3) σ-coordinate models
The third major category consists of terrain-following or σ-coordinate models (Ezer and Mellor 1997; Haidvogel et al. 2000). This vertical coordinate was originally designed for simulating atmospheric circulations (Phillips 1957). While oceanic σ-coordinate models represent continuous topography, they suffer from a problem that has plagued atmospheric σ-coordinate models for years; near regions of steep topography two terms with nearly equal magnitude and opposite sign nearly cancel yielding errors in the calculation of the pressure gradient (Haney 1991). Like z-coordinate models, σ-coordinate models are also prone to spurious diapycnal mixing.
b. Alternative methods for ocean modeling
While most, if not all, full-fledged ocean models fit into one of the three classes discussed above, a number of other numerical techniques have been used for more idealized ocean simulations or are in the development stage for use in ocean models. Two examples are the particle-in-cell (PIC) method and finite-element methods (e.g., Lynch et al. 1995; Le Roux et al. 2000).

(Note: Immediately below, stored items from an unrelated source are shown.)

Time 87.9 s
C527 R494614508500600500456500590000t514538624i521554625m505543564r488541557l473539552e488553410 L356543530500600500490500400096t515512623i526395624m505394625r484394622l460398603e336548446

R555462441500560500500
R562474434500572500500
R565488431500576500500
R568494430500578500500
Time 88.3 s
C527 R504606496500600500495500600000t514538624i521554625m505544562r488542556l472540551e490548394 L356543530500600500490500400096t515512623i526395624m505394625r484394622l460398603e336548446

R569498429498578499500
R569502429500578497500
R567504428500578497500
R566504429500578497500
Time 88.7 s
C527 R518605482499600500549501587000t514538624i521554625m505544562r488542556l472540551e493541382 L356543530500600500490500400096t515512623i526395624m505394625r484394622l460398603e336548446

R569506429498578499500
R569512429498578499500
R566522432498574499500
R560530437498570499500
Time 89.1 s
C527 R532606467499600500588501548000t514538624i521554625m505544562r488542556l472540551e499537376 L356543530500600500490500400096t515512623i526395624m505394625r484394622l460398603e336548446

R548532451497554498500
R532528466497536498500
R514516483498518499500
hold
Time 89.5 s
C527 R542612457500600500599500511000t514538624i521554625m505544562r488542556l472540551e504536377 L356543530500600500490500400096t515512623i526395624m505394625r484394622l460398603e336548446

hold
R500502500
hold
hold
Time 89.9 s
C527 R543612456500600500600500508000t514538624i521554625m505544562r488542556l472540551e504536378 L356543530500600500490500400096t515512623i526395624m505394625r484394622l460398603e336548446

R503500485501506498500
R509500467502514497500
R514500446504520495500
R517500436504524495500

Because the PIC method has much in common with the slippery-sack method, we review it in detail.
1) The PIC method
Developed at Los Alamos in 1955, the PIC method was originally intended for simulating fluid circulations involving large distortions, large slips, or colliding interfaces (Harlow 1964). Under the method the fluid's domain is divided into cells that are fixed in space, and the fluid's mass is distributed among a number of particles whose positions and velocities are prognosed. The amount of mass in each cell is calculated by summing the contributions from the particles in that cell (and from particles in nearby cells, in some implementations), and the mass field is then used to calculate a pressure field. A finite-difference approximation of the pressure gradient is used to determine particle accelerations. The PIC approach is a quasi-Lagrangian method; it combines respective strengths of Lagrangian and Eulerian approaches, the accurate Lagrangian treatment of mass transport and the simple Eulerian calculation of the pressure gradient.
Oceanic applications of the PIC method have involved idealized one- and two-layer systems. Pavia and Cushman-Roisin (1988) adapted the PIC method to the two-dimensional shallow water equations under the frontal-geostrophic approximation in order to simulate the evolution of oceanic warm-core eddies. They later developed a version of the model without the frontal-geostrophic approximation and simulated the merging of two oceanic eddies (Pavia and Cushman-Roisin 1990). Pavia (1992), Pavia and Lopez (1994), and Sanson et al. (1998) performed similar simulations of evolving oceanic eddies and frontal filaments. Ochoa et al. (1998) generalized a PIC shallow water model so that it allowed variable particle densities, and Esenkov and Cushman-Roisin (1999) and Cushman-Roisin et al. (2000) discuss the application of the PIC approach to a single layer within a two-layer system.
c. Motivation for studying the slippery-sack method
As the reader will soon find out, the slippery-sack method has a number of properties that make it well suited for simulating ocean circulations. Most importantly, under the slippery-sack method the mixing of density and tracers only occurs when it is explicity parameterized. Therefore, the slippery-sack method avoids the spurious diapycnal mixing that occurs in z- and σ-coordinate models. Of course, existing isopycnic models also avoid this problem, but the slippery-sack method has capabalities above and beyond these models as well, including higher vertical resolution in neutral regions, the ability to represent a continuum of densities, and explicit control over isopycnal mixing. Other advantages of the slippery-sack method are that it represents continuous topography without numerical complexity, it conserves energy in the limit as the time step approaches zero, and it is computationally efficient.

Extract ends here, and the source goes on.